オ したがって、断面円形部の下流側から排出口まで混練翼部とほぼ同径のスクリュ形状の送り翼部を設ける点につき、本件発明が、甲第5号証に記載された発明から、又は甲第5号証に記載された発明と甲第1、第3、第9、第15若しくは第16号証記載の発明とを組み合わせることにより当業者が容易に想到し得るものと認めることはできないし、本件発明と甲第5号証に記載された発明とが実質的に同一であると認めることもできない。
(3) まとめ
よって、原告主張の取消事由1は、その余の点について判断するまでもなく、理由がない。

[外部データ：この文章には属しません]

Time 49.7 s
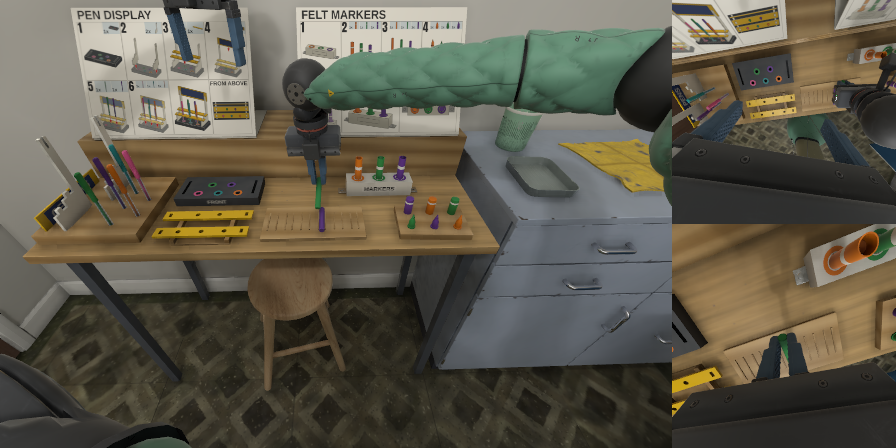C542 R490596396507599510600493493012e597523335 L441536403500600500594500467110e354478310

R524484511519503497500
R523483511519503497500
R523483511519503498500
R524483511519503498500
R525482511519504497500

2 取消事由2(甲第1号証に基づく進歩性欠如)について
(1) 相違点
本件発明と甲第1号証に記載された発明との対比・相違点の認定(審決書8頁13行ないし9頁18行)のうち、「はるかに」小径である点(同9頁17行)及び「著しく」相違している点(同9頁18行)を除き、当事者間に争いがない。
(2) 相違点(a)(可動ダムと回転リング)及び相違点(c)(送り翼部の径の大小)について
ア 前記のとおり、本件発明は、可動ダムとギアポンプにより混練度を制御するタイプの二軸連続式混練機における問題点である①ギアポンプの影響を受けて可動ダムの制御が困難又は不正確になることがある、②高粘度樹脂ではギアポンプへの喰い込み不良が起こる、との問題の解決を課題とするものであるところ、甲第1、第3、第5、第9、第15及び第16号証によっても、このような課題の認識が当業者にとって自明であったものと認めることはできないものである。

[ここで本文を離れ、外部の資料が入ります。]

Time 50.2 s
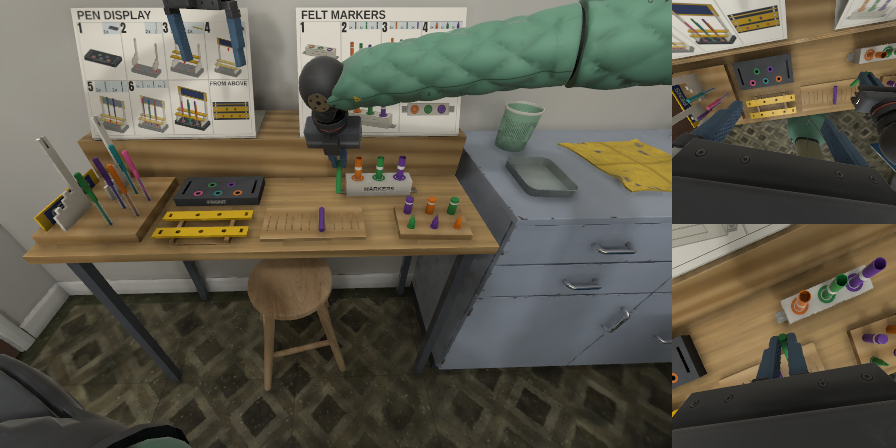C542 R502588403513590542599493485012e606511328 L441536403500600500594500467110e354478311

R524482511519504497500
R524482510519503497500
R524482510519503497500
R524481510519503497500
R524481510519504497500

イ このように課題の認識が容易ではない以上、甲第1号証に記載されている回転リングによる混練制御機構を甲第2号証に記載されたバルブ機構に置き換え、かつ、混練翼部(B)と送り翼部(D)とをほぼ同径とすることが、甲第1号証記載の発明に基づいて当業者が容易に発明することができるものであると認めることはできない。
これに反する原告の主張は採用することができない。
(3) まとめ
よって、原告主張の取消事由2は、その余の点について判断するまでもなく、理由がない(なお、審決が、単に甲第1号証に基づき新規性の判断をしているにすぎず、進歩性の判断をしていないものではないことは、審決の理由全体から明らかである。)。
3 結論
以上によれば、原告の請求は理由がないからこれを棄却することとし、主文のとおり判決する。